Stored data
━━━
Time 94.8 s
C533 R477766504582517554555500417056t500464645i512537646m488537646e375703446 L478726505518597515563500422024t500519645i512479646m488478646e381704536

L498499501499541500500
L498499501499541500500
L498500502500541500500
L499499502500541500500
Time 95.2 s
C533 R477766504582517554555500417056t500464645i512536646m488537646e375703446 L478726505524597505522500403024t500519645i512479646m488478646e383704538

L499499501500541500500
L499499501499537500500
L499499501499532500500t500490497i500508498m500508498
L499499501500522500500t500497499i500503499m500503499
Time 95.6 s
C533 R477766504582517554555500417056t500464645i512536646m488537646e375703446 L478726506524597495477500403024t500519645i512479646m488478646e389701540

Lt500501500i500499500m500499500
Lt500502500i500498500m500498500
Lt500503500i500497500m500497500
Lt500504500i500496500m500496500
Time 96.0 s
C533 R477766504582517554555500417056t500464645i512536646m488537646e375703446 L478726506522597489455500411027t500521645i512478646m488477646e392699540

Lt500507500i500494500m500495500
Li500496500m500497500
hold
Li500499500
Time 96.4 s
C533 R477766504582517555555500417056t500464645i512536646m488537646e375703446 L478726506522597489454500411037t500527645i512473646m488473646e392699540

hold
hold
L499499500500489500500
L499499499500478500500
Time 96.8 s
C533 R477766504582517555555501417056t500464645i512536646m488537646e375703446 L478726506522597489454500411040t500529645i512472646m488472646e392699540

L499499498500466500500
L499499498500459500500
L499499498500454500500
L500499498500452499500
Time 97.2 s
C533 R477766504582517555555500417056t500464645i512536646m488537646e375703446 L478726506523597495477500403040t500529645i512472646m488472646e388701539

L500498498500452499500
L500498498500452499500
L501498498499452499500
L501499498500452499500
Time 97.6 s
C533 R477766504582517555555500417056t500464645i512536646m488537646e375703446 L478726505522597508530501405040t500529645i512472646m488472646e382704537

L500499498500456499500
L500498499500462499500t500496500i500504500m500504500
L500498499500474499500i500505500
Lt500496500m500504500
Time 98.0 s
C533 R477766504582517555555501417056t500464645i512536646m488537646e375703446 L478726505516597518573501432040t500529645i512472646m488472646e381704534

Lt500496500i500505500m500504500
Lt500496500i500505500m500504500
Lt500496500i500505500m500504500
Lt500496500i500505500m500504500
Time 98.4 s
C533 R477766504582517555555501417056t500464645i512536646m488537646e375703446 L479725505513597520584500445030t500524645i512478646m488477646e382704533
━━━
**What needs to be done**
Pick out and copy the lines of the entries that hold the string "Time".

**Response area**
Time 94.8 s
Time 95.2 s
Time 95.6 s
Time 96.0 s
Time 96.4 s
Time 96.8 s
Time 97.2 s
Time 97.6 s
Time 98.0 s
Time 98.4 s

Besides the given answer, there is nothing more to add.